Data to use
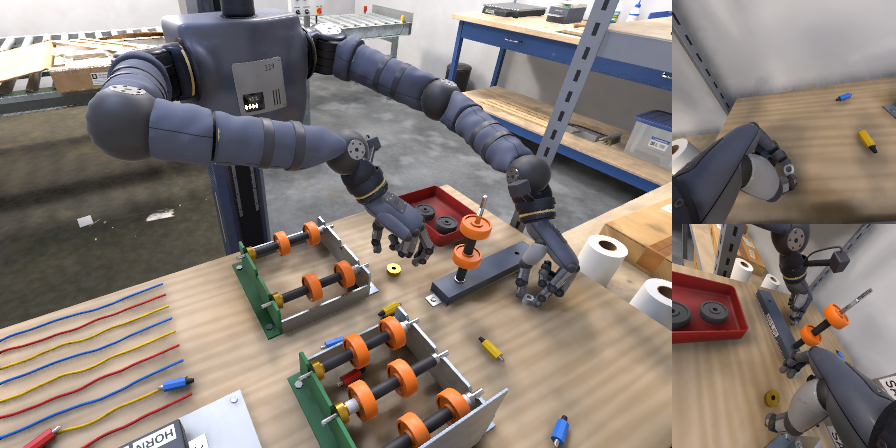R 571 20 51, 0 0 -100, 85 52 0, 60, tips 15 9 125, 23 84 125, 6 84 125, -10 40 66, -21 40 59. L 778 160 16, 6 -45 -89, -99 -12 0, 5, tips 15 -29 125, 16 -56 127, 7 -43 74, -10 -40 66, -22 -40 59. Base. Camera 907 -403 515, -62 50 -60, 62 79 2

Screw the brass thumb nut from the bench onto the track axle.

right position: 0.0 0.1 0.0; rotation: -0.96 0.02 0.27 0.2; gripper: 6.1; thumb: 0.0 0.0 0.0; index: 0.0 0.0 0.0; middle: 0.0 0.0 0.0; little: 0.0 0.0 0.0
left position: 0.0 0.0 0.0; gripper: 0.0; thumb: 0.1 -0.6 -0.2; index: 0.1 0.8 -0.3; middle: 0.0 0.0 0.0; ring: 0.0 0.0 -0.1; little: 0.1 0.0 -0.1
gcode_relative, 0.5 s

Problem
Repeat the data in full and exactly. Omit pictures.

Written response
R 571 20 51, 0 0 -100, 85 52 0, 60, tips 15 9 125, 23 84 125, 6 84 125, -10 40 66, -21 40 59. L 778 160 16, 6 -45 -89, -99 -12 0, 5, tips 15 -29 125, 16 -56 127, 7 -43 74, -10 -40 66, -22 -40 59. Base. Camera 907 -403 515, -62 50 -60, 62 79 2

Screw the brass thumb nut from the bench onto the track axle.

right position: 0.0 0.1 0.0; rotation: -0.96 0.02 0.27 0.2; gripper: 6.1; thumb: 0.0 0.0 0.0; index: 0.0 0.0 0.0; middle: 0.0 0.0 0.0; little: 0.0 0.0 0.0
left position: 0.0 0.0 0.0; gripper: 0.0; thumb: 0.1 -0.6 -0.2; index: 0.1 0.8 -0.3; middle: 0.0 0.0 0.0; ring: 0.0 0.0 -0.1; little: 0.1 0.0 -0.1
gcode_relative, 0.5 s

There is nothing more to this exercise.